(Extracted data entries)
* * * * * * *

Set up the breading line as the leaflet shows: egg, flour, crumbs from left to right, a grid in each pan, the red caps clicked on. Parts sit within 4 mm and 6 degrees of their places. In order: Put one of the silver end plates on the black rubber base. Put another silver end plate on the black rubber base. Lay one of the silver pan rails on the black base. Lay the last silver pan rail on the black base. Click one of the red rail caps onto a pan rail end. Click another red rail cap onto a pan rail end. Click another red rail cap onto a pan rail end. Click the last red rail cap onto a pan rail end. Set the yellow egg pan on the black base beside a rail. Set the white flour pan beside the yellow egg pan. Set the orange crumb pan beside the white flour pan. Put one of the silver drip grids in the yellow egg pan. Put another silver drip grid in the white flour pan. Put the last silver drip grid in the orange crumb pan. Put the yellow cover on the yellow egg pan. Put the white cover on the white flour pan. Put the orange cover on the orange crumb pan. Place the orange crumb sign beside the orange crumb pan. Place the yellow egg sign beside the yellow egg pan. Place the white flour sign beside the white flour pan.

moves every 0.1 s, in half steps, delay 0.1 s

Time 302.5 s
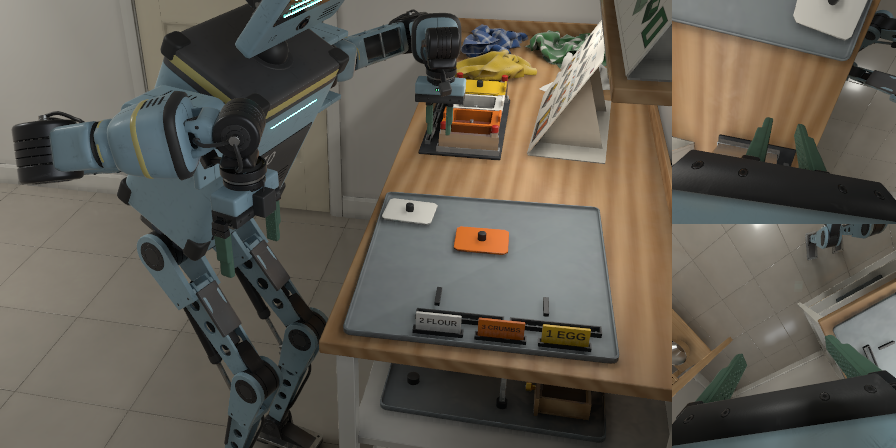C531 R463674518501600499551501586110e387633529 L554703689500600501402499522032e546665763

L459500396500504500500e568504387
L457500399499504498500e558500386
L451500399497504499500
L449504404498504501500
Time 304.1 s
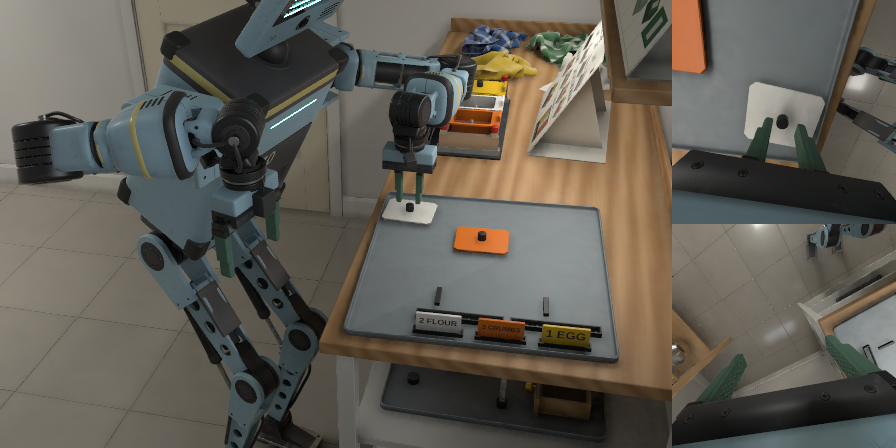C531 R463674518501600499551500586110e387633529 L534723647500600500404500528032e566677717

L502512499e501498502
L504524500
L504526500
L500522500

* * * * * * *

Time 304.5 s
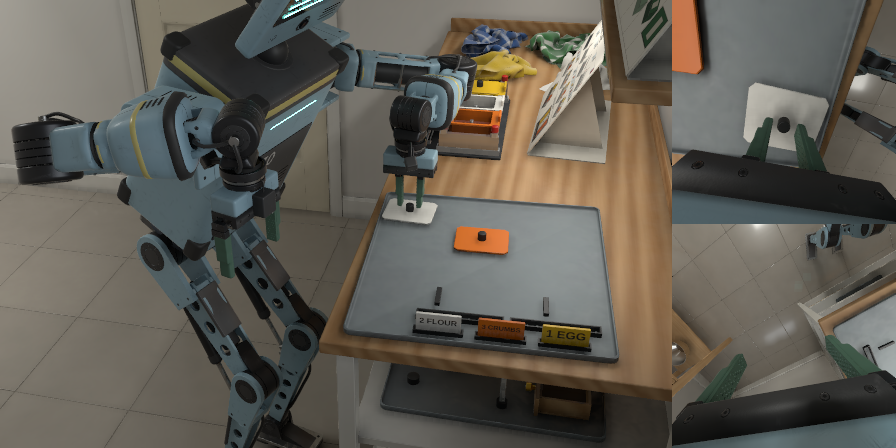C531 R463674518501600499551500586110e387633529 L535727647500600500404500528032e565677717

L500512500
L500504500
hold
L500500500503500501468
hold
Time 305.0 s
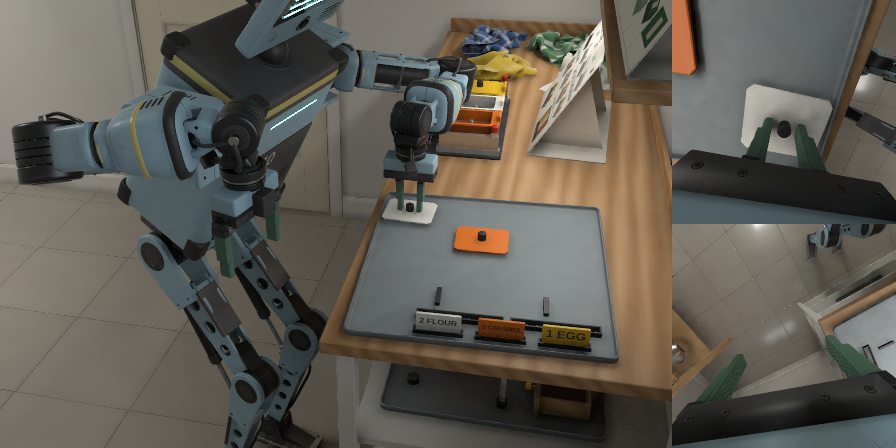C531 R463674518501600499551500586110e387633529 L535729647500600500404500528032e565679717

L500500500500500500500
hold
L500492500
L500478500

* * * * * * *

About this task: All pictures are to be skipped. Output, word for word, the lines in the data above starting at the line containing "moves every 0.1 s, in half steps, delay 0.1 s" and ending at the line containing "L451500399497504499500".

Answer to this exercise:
moves every 0.1 s, in half steps, delay 0.1 s

Time 302.5 s
C531 R463674518501600499551501586110e387633529 L554703689500600501402499522032e546665763

L459500396500504500500e568504387
L457500399499504498500e558500386
L451500399497504499500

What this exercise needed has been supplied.